The Ruin, page 29




In that first moment, she couldn't count the newcomers, though she did perceive that they had the dragons on the ground outnumbered. Nor could she identify the various species in all their diversity, especially since she'd never actually encountered most of them before, merely their descriptions, in books or recitations of esoteric lore.
But she did spot a gigantic hellfire wyrm, with bony spikes stabbing up from its head and shoulders, and the color of its scales inconstant, oozing from one shade of yellow or crimson to another as if the creature were made of flowing magma.
Also a howling dragon, long and spindly of body, with deceptively short and delicate-looking limbs. Topaz eyes dotted with minute pupils glared from its mask, and a ruff of spines encircled the back of its head.
Near the howling drake swooped a pyroclastic dragon, massively built, its hide a mottled confusion of dark patches mixed with streaks and blotches of fiery red and gold. Its wings were gray and fragile in appearance, like charred parchment.
All were wyrms native to other levels of existence, ones likewise home to fiends, malevolent deities, and the damned. Plainly, Sammaster had compelled or purchased their aid as he had that of his Tarterians and shadow dragons, and arranged for them to appear and attack if intruders unsealed the castle.
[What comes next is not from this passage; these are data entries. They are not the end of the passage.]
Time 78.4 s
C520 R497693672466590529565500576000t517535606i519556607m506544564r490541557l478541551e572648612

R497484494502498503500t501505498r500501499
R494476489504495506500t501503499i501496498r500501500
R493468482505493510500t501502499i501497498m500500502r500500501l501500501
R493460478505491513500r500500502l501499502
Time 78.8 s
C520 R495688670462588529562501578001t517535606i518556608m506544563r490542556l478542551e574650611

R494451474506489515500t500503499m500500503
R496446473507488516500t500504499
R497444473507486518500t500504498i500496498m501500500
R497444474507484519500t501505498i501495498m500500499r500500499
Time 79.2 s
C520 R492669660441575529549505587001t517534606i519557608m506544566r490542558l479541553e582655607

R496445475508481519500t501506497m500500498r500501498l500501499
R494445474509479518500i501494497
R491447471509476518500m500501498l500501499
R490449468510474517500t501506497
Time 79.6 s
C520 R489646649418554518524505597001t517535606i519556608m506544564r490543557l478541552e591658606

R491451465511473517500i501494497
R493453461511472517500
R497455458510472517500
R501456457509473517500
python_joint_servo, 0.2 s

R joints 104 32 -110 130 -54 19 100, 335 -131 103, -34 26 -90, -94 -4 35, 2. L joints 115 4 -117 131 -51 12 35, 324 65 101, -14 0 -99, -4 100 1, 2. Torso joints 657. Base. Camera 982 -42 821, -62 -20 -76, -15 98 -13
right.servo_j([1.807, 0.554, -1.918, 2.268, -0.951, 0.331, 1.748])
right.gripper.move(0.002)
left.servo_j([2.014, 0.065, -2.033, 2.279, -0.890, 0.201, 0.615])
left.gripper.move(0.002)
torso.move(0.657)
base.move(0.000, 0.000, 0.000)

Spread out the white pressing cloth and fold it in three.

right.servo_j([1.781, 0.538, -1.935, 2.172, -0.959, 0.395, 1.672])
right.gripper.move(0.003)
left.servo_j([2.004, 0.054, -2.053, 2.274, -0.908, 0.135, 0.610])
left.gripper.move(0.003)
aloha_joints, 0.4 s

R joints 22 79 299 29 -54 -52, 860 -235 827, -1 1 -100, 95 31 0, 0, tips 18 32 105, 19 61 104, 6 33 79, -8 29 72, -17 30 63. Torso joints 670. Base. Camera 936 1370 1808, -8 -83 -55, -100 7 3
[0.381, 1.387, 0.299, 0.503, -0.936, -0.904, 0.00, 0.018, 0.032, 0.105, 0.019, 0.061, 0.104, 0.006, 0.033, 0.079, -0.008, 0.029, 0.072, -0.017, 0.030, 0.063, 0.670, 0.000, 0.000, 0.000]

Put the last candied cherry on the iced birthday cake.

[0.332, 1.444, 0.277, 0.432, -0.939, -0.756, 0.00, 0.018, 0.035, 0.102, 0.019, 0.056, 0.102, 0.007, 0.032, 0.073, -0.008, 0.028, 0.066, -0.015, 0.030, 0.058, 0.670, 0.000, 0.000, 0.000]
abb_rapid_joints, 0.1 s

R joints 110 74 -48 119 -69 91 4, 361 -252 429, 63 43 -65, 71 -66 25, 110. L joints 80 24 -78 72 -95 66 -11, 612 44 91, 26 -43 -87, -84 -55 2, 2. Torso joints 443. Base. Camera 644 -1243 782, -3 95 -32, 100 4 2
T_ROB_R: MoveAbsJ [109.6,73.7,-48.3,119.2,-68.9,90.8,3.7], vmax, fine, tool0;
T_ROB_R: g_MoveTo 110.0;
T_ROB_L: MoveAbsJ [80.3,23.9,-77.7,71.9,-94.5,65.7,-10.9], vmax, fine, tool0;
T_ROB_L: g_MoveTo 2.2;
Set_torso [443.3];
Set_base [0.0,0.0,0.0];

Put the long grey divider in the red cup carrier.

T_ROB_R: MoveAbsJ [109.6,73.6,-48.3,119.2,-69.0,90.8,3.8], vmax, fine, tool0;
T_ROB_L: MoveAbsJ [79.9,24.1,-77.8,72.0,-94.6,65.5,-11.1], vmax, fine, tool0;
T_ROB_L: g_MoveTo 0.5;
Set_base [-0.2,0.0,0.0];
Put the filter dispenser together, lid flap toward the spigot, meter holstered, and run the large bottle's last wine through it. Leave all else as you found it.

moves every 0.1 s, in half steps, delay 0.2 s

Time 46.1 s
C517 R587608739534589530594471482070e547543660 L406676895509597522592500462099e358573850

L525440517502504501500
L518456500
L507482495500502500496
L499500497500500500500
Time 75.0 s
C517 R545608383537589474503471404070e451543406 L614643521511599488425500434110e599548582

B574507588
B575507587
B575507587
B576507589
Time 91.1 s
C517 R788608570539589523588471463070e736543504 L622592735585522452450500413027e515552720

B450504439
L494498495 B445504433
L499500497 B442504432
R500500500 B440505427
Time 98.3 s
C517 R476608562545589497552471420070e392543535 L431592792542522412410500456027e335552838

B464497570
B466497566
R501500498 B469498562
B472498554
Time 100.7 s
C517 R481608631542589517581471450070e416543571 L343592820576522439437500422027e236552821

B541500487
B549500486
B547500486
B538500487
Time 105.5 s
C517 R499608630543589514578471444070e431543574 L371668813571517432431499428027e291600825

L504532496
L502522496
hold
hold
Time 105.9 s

And they attacked with all the advantages of height and surprise. Commencing a battle anthem, Kara lashed her wings and sprang into the air. With a great clatter of pinions, her rogues, and the drakes who had eventually made common cause with them, followed after her.
Even as they took flight, Nexus and some of the others rattled off incantations. Celedon, Drigor, and the spellcasters of Thentia did the same. Floating shields and barriers of congealed light shimmered into existence between Sammaster's minions and their intended prey.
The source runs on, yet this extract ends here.